In the outset many of the articles and features in the The Vieux Carre Courier focused on the preservation of historic buildings in the French Quarter [10] and the everyday lives of the residents in this neighborhood. The goal of the newspaper was to lend importance to the French Quarter as a historic district as well as a neighborhood. Its slogan, “What’s New and To Do in these Fabled Environs” [11] showed the importance placed on the neighborhood itself. Early columns included, “Shopping Royal,” “Parlor and Patio,” and “Sunday at Church,” [12] these light columns spoke to the day-to-day life of Quarter residents. An article in the paper’s first issue stated the publication’s more serious goals. In discussing the paper’s editors and owners, it was written, “All are concerned, either by residence or sympathy, in our restoration progress and the many civic problems that beset this ancient Creole city within a thriving American metropolis.” [13]

Later Years and The End of The Courier

In the later years of the The Vieux Carre Courier, the format and reached changed to some extent. The stated audience was now the whole city of New Orleans and the content was less specific to the French Quarter, though that neighborhood was still thoroughly covered. [14] The newspaper became longer, the subscription cost was raised to eight dollars a year [15] and look was more colorful and modern. The newspaper also contained more controversial stories in this period. Features included, “Rape: When Fear Becomes Reality” [16] and “Sniper: A New Book Examines the Howard Johnson Killings.” [17] The end of the The Vieux Carre Courier came when the decision was made to merge with the Gris Gris, a newspaper that counted all of metropolitan New Orleans in its subscription range.

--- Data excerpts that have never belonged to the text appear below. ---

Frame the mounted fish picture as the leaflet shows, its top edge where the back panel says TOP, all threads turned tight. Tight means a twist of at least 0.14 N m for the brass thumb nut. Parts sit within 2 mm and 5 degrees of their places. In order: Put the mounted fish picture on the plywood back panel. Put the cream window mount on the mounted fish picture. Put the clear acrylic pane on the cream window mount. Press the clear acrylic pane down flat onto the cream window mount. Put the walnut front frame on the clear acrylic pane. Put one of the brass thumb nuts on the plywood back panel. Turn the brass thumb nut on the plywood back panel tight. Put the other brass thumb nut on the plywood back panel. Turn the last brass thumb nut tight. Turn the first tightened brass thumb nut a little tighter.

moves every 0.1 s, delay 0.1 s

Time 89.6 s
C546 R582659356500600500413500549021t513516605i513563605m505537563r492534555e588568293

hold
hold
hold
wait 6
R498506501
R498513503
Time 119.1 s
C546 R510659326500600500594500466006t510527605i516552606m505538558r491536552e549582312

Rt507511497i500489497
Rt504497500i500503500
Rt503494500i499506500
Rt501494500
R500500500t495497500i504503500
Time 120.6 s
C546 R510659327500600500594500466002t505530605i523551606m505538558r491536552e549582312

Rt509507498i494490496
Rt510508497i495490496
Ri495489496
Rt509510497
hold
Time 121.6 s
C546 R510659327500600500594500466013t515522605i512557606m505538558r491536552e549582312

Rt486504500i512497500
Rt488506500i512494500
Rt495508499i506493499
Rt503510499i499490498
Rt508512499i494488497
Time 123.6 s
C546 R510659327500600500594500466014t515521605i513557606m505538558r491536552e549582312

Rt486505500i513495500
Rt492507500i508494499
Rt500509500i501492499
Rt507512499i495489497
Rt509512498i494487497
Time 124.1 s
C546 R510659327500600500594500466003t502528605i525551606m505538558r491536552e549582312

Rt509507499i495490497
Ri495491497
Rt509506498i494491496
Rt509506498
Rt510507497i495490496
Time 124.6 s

Individuals who had subscribed to The Courier would now receive the Gris Gris, which was a similar paper in content, but had a wider geographical scope. [18] The Courier was a very important paper in New Orleans and French Quarter life and was an influence on the preservation that occurred in the 1960s and 1970s in the French Quarter. But, according to its last editor, Phillip D. Carter, who bought the paper in 1973, “it never made a cent.” [19] And so the difficult decision was made to shutter a newspaper with distinct old New Orleans leanings.

Works Cited

  • The Vieux Carre Courier. November 25 1961.
  • “Fine Old Creole Houses Suffering From Neglect”. November 25 The Vieux Carre Courier
  • The Vieux Carre Courier. November 25 1961.
  • The Vieux Carre Courier. “These Are Your Carriers, Starting Out Last Friday to Deliver Courier to You”. December 2 1961
  • The Vieux Carre Courier. 1961-1964.
  • The Vieux Carre Courier. 1964-1965.
  • The Vieux Carre Courier. 1965-1968.
  • The Vieux Carre Courier. 1968-1970
  • The Vieux Carre Courier. 1970-1978
  • The Vieux Carre Courier. November 25 1961.
  • The Vieux Carre Courier. November 25 1961.
  • The Vieux Carre Courier. November 25 1961.
  • The Vieux Carre Courier. November 25 1961, 6.
  • The Vieux Carre Courier. December 1977-May 1978.
  • The Vieux Carre Courier December 1977.
  • Caruso, Kathy. “Rape: When Fear Becomes Reality”. The Vieux Carre Courier. February 16 1978.
  • Landon, Les. The Vieux Carre Courier. “Sniper: A New Book Examines the Howard Johnson Killings”. February 16 1978.
  • The Vieux Carre Courier. May 11 1978
  • Carter, Phillip D. “Letter From the Editor”. The Vieux Carre Courier. May 18 1978.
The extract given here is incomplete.